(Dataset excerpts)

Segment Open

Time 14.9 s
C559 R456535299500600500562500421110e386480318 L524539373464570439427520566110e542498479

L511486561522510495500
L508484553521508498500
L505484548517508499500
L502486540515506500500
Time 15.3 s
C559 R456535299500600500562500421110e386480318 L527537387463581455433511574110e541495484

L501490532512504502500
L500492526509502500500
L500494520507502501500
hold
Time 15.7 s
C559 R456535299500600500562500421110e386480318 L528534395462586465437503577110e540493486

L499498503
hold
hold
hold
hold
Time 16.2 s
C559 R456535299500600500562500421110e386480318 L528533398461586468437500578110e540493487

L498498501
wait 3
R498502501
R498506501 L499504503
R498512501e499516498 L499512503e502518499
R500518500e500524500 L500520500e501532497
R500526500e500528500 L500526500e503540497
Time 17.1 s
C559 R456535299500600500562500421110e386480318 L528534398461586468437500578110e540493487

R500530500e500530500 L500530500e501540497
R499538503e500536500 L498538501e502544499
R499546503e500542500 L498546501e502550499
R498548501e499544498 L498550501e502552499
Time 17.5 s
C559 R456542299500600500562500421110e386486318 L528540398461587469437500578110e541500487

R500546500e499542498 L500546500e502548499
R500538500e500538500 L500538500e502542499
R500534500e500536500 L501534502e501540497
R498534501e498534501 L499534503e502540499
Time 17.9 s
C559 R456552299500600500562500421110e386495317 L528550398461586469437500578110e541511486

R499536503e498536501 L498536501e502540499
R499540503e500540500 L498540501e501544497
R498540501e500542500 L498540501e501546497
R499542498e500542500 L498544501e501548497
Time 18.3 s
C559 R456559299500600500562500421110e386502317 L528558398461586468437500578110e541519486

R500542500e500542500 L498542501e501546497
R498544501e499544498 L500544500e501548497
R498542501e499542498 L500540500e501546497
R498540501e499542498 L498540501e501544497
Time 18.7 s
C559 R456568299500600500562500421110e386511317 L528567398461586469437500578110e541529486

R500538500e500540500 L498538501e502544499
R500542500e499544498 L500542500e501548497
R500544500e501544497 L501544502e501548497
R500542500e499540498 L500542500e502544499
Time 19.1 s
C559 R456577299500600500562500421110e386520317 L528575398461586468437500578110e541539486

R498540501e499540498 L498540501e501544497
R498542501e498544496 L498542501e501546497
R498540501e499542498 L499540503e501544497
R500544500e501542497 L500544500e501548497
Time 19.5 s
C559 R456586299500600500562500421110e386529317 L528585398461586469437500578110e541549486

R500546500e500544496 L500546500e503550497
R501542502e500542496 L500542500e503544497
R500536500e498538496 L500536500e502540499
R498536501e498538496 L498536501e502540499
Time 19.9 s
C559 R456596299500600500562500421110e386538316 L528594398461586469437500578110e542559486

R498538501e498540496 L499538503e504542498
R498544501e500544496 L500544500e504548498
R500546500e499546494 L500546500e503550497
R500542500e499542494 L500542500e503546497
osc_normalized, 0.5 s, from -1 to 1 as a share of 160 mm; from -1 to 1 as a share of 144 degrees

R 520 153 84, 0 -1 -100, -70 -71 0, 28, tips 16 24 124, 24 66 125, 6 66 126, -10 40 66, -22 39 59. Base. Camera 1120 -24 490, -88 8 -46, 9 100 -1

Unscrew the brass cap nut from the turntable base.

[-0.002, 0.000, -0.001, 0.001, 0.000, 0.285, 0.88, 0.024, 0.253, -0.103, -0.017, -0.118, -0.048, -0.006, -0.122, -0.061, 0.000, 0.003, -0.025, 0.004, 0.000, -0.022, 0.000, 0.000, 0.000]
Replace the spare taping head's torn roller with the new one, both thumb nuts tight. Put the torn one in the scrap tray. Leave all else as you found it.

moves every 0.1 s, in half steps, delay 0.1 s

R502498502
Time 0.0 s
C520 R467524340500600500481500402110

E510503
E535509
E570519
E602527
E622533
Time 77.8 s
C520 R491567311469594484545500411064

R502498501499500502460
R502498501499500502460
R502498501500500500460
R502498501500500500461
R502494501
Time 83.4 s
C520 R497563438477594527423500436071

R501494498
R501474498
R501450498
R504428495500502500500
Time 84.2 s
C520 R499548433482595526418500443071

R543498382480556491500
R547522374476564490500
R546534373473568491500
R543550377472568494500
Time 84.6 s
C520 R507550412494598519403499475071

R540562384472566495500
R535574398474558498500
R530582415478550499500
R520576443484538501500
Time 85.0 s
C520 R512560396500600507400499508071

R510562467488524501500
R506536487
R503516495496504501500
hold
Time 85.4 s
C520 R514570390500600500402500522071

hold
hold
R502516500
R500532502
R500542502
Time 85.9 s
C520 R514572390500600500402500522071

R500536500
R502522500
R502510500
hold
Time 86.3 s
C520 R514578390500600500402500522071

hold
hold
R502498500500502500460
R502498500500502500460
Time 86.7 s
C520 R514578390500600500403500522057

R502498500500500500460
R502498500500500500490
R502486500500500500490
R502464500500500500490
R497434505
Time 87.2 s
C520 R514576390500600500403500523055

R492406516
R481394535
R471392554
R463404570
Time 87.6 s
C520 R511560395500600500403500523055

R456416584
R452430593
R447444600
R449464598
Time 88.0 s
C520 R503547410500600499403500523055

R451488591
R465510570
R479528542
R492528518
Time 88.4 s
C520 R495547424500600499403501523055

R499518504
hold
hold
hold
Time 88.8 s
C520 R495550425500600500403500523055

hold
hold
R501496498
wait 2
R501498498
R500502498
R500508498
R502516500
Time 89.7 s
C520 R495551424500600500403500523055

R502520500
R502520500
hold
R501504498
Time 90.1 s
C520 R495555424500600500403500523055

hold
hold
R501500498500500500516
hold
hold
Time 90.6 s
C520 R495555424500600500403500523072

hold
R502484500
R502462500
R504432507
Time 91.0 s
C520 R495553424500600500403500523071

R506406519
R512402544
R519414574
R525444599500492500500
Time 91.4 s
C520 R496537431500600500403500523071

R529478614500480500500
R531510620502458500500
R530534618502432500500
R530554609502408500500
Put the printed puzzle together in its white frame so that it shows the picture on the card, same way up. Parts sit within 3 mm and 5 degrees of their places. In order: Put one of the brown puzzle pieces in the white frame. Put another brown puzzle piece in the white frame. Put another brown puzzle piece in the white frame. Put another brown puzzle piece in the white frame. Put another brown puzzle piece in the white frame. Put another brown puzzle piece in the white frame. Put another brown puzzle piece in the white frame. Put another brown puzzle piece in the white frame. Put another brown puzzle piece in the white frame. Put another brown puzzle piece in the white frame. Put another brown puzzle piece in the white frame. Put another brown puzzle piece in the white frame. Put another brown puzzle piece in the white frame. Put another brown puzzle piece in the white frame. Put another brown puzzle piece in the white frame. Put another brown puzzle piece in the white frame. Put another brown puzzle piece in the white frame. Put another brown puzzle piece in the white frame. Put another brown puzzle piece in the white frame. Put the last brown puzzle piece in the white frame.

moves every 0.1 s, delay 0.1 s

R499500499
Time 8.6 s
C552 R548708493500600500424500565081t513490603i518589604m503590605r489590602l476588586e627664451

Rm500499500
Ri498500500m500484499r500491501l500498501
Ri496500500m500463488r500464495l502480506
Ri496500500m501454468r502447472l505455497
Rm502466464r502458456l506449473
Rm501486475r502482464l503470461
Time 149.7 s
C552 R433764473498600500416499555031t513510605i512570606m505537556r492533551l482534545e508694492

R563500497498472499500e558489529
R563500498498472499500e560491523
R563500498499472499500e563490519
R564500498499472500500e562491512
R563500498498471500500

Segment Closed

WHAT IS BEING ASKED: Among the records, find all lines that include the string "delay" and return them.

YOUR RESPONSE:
moves every 0.1 s, in half steps, delay 0.1 s
moves every 0.1 s, delay 0.1 s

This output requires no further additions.